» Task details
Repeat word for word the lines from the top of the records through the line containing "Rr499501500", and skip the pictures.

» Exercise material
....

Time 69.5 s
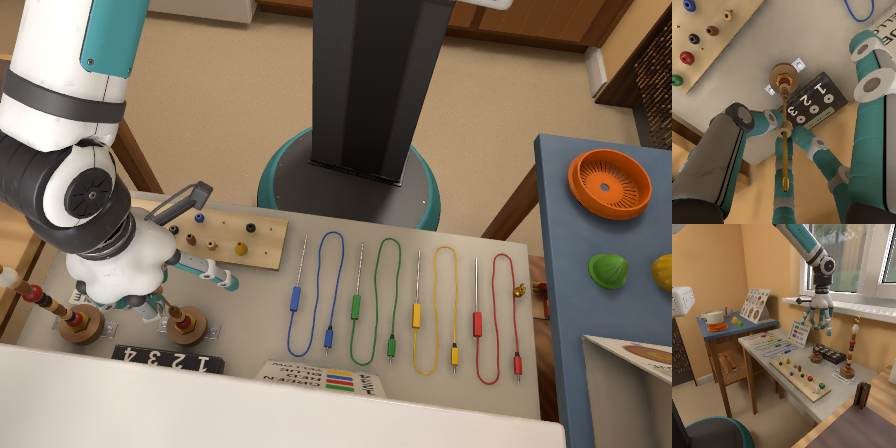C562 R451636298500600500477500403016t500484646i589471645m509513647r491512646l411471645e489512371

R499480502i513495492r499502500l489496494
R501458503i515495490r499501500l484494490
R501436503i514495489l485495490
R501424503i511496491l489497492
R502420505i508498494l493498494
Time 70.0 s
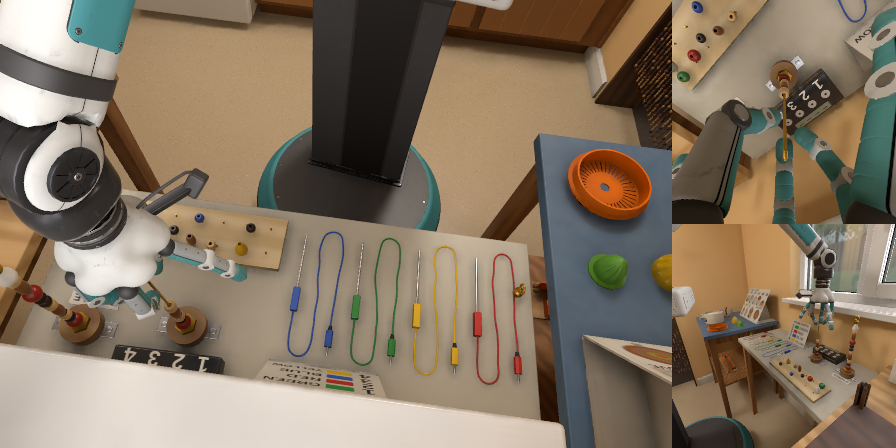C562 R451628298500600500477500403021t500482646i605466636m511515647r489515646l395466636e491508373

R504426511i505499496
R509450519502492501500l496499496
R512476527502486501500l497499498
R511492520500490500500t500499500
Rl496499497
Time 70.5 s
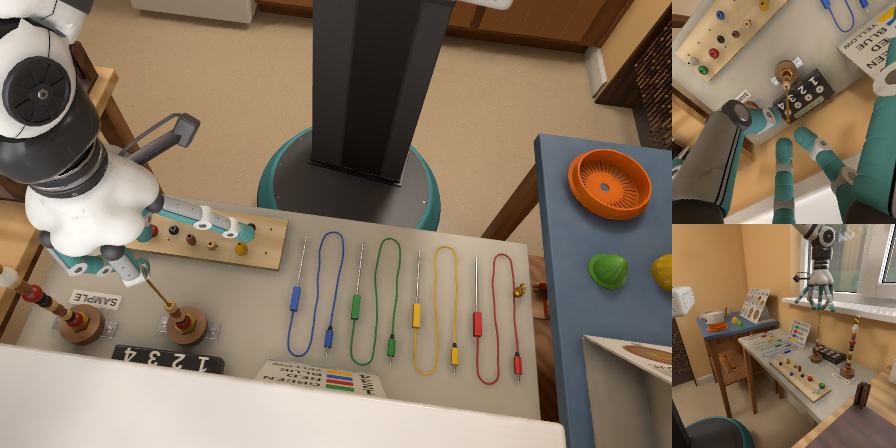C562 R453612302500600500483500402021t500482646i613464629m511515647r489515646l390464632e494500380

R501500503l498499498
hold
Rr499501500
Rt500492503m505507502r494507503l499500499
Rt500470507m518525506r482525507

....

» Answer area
Time 69.5 s
C562 R451636298500600500477500403016t500484646i589471645m509513647r491512646l411471645e489512371

R499480502i513495492r499502500l489496494
R501458503i515495490r499501500l484494490
R501436503i514495489l485495490
R501424503i511496491l489497492
R502420505i508498494l493498494
Time 70.0 s
C562 R451628298500600500477500403021t500482646i605466636m511515647r489515646l395466636e491508373

R504426511i505499496
R509450519502492501500l496499496
R512476527502486501500l497499498
R511492520500490500500t500499500
Rl496499497
Time 70.5 s
C562 R453612302500600500483500402021t500482646i613464629m511515647r489515646l390464632e494500380

R501500503l498499498
hold
Rr499501500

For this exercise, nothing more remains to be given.